Rouge in eval cf. in final eval, predict


I am using the HuggingFace example to train T5 for summarisation (and some other tasks too). I noticed that the Rouge score numbers for evaluation inside training are a lot lower than in evaluation and prediction scores at the end of training. The scores suddenly jump up.

To try to remove anything specific to my model or data, and to keep things simple, I tried running a very small example with the following parameterisation:

–model_name_or_path t5-small --do_train True --num_train_epochs 1.0 --max_train_samples 1000 --do_eval True --evaluation_strategy steps --eval_steps 100 --max_eval_samples 100 --do_predict True --predict_with_generate True --max_predict_samples 100 --dataset_name cnn_dailymail --dataset_config “3.0.0” --source_prefix "summarize: " --output_dir “d:/BrianS/models/sum_test” --per_device_train_batch_size=4 --per_device_eval_batch_size=4 --overwrite_output_dir --save_steps 100 --logging_strategy steps --logging_steps 50

*** At the first evaluation I get the following results: ***

{‘eval_loss’: 2.1008858680725098, ‘eval_rouge1’: 23.2084, ‘eval_rouge2’: 7.5598, ‘eval_rougeL’: 18.7416, ‘eval_rougeLsum’: 20.9243, ‘eval_gen_len’: 19.0, ‘eval_runtime’: 5.5309, ‘eval_samples_per_second’: 18.08, ‘eval_steps_per_second’: 4.52, ‘epoch’: 0.4}

*** At the second evaluation I get: ***

{‘eval_loss’: 2.093972682952881, ‘eval_rouge1’: 23.4257, ‘eval_rouge2’: 8.0721, ‘eval_rougeL’: 19.0282, ‘eval_rougeLsum’: 21.3982, ‘eval_gen_len’: 19.0, ‘eval_runtime’: 5.4218, ‘eval_samples_per_second’: 18.444, ‘eval_steps_per_second’: 4.611, ‘epoch’: 0.8}

*** But once training is complete I get for evaluation: ***

epoch = 1.0
eval_gen_len = 60.13
eval_loss = 2.0929
eval_rouge1 = 30.7996
eval_rouge2 = 11.3268
eval_rougeL = 23.027
eval_rougeLsum = 28.309
eval_runtime = 0:00:16.26
eval_samples = 100
eval_samples_per_second = 6.148
eval_steps_per_second = 1.537

*** and for prediction: ***

predict_gen_len = 60.37
predict_loss = 2.0777
predict_rouge1 = 29.7574
predict_rouge2 = 9.4481
predict_rougeL = 21.0967
predict_rougeLsum = 26.475
predict_runtime = 0:00:16.84
predict_samples = 100
predict_samples_per_second = 5.937
predict_steps_per_second = 1.484

So I noticed that _gen_len seemed very different between the two sets of results, plus the eval run at the end was taking so much longer than the evals during training. So I debugged inside the compute_metrics function for the 3 evaluation runs (the two inside training, the one after training) and found:

*** The target summarisation for the first sample is: ***

‘Accident happens in Santa Ynez, California, near where Crosby lives. The jogger suffered multiple fractures; his injuries are not believed to be life-threatening.’

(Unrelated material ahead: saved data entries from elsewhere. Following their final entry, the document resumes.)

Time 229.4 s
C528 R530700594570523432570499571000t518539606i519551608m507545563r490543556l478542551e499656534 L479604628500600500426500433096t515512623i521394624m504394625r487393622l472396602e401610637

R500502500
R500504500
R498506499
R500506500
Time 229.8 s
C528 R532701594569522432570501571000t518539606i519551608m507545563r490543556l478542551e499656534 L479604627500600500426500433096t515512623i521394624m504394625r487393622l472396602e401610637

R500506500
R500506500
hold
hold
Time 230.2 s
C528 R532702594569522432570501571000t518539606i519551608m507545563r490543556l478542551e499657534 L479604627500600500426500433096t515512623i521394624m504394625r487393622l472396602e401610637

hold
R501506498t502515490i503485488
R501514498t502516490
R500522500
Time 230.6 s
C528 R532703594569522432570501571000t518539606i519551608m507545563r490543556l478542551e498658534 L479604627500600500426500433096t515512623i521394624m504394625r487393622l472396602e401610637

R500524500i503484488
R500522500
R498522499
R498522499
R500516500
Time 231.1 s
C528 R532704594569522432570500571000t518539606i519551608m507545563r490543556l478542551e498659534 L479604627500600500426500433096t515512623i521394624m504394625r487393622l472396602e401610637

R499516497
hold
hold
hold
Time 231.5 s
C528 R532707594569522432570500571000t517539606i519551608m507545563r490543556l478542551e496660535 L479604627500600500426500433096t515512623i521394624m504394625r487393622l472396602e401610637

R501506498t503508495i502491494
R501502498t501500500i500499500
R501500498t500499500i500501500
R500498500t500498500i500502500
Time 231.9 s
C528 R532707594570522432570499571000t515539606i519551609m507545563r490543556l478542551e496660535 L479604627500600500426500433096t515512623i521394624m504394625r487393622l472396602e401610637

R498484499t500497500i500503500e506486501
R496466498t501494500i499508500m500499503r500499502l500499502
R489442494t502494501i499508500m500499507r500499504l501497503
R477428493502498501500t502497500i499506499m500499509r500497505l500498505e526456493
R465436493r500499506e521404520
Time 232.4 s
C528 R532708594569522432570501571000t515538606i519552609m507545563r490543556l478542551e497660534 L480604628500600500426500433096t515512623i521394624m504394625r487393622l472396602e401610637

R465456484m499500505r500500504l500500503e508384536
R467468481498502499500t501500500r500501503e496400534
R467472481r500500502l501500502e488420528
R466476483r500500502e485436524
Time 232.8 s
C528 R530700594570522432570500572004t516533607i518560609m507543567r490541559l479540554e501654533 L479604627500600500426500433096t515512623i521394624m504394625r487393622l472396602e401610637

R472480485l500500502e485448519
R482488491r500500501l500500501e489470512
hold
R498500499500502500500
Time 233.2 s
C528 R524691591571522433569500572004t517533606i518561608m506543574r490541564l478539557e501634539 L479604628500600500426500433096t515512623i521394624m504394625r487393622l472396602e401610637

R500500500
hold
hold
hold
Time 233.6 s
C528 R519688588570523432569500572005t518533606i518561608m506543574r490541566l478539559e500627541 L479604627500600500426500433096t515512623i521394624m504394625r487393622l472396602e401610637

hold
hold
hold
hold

*** prediction for first eval (0.4 epoch as above) ***

‘David Crosby hit a jogger with his car in Santa Ynez,’

*** prediction for second eval (0.8 epoch as above) ***

‘David Crosby was driving at approximately 50 mph when he struck the jogger’

*** prediction for eval after training completed ***

‘David Crosby hit a jogger with his car in Santa Ynez, California. The jogger suffered multiple fractures and was airlifted to a hospital. Crosby is known for weaving multilayered harmonies over sweet melodies.’

So given the lengh of the prediction in the evaluation after trianing, it is of similar length to the target and it is perhaps unsurprising the scores are better. It looks like the output generated is being kept small to keep compute resources down for fast eval during training, then openned up to the full summarization at the end? Have I missed a parameter that controls this behaviour, so that you could force full generation for eval during training, not just at the end? Be good to understand this, at the moment the Rouge scores I have go up like a hockey stick at the end.